Appare evidente che alla donna - che le gerarchie ecclesiastiche vogliono "madre" e che il capitalismo vuole "oggetto" prima che donna - prima di essere un individuo libero, spetta un ruolo da comprimaria, ben lontano dalla piena affermazione del proprio esistere come essere sessuato pienamente consapevole, che decide di se stessa e del proprio corpo senza intromissioni esterne.

 

Limiti e potenzialità del movimento delle donne nella fase attuale

 

Il movimento delle donne è ancora vivo, e se lo è, in che direzione sta andando?

Qualche risposta arriva dalla manifestazione tenutasi a Roma per celebrare il 25 novembre, giornata mondiale contro la violenza sulle donne. La partecipazione massiccia, stimata dagli organizzatori sulle 150.000 unità, fa ben sperare rispetto all’attenzione che l’argomento di genere è ancora in grado di suscitare, dopo il ripiegamento del movimento delle donne seguito alle importanti mobilitazioni degli anni Settanta, ma si scontra con il limite intrinseco di risolversi appunto in istanza culturale, dove le problematiche specificamente femminili perdono il connotato di istanze di classe e finiscono per fondersi in un indistinto calderone di blande rivendicazioni che accomunano donne borghesi e proletarie, ponendo l’accento solamente su questioni di diritto, educazione, egualitarismo, cultura del rispetto.

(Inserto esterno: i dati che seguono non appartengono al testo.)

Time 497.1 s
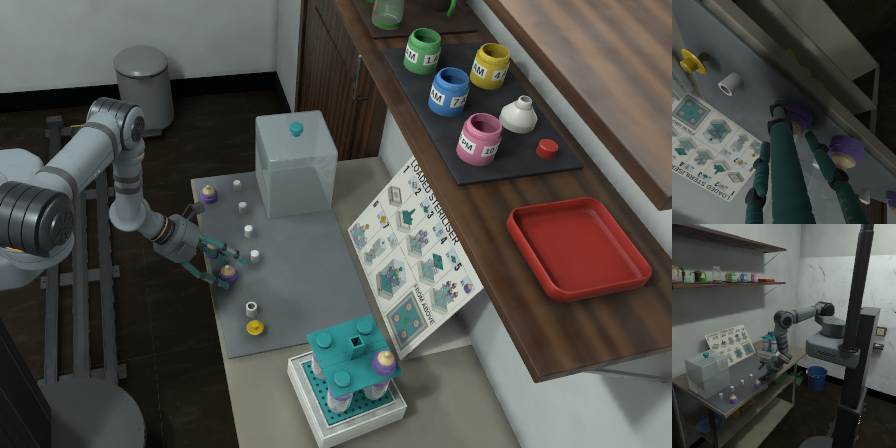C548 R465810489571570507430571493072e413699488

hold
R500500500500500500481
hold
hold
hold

Gli argomenti proposti, di indubbia importanza, devono essere associati a mobilitazioni per l’acquisizione di maggiori diritti di genere: occorre da un lato lottare per mantenere intatti i diritti già in parte acquisiti e migliorarli, e ottenerne di nuovi, ma parallelamente condurre una lotta spietata, senza quartiere, contro il capitalismo, che nei suoi momenti di prosperità concede per poi prontamente togliere nei periodi di crisi. Queste parole d’ordine erano totalmente assenti nella piattaforma della manifestazione romana del 24 novembre scorso, ciò ha fatto si che tentassero di sfilare esponenti del governo ed esponenti dell’opposizione, dalle parlamentari di Sinistra Europea, presenti con una piattaforma estremamente debole e incoerente, a Stefania Prestigiacomo e Mara Carfagna di Forza Italia, ai ministri Livia Turco, Giovanna Melandri e Barbara Pollastrini. Ma la manifestazione ha rivelato consistenti settori di donne che lanciavano slogan antigovernativi e che poi hanno vivacemente contestato la presenza di esponenti sia del governo che dell'opposizione, estromettendole dal corteo ed impedendo che monopolizzassero mediaticamente le conclusioni della manifestazione (in piazza Navona alcune manifestanti hanno assaltato il palco montato dalla troupe televisiva de La7 per le interviste di chiusura alle ministre Turco, Pollastrini e Melandri).

 

Il lavoro del PdAC tra le donne

 

Le tante donne in piazza hanno dimostrato che è possibile un nuovo protagonismo del movimento delle donne. E, nonostante la debolezza della piattaforma, il PdAC ha rivolto la sua azione di propaganda ai settori di donne più combattivi, che pure erano presenti, diffondendo chiare parole d’ordine che indicavano come, partendo dalla condizione di classe di donne oppresse, senza separatismi, sia necessario unirsi ai propri compagni di classe per rivendicare un drastico cambiamento di società, e insieme contribuire a far nascere un’etica nuova, dove donne e uomini finalmente liberati dall’oppressione, maturino dei nuovi modi di convivenza, basati sul rispetto reciproco e sulla piena accettazione dell’alterità sessuale.

Nell’immediato il movimento deve mettere in campo, e noi lavoreremo per questo, una battaglia frontale contro le politiche del governo che si stanno dimostrando contro le donne a cominciare dal lavoro, la scuola e l’università, i servizi e il welfare; allo stesso tempo è urgente un’immediata mobilitazione di massa che contrasti i continui e indiscriminati attacchi alla legge 194 sferrati dalle gerarchie vaticane e sostenute indistintamente da settori del centrodestra e del centrosinistra.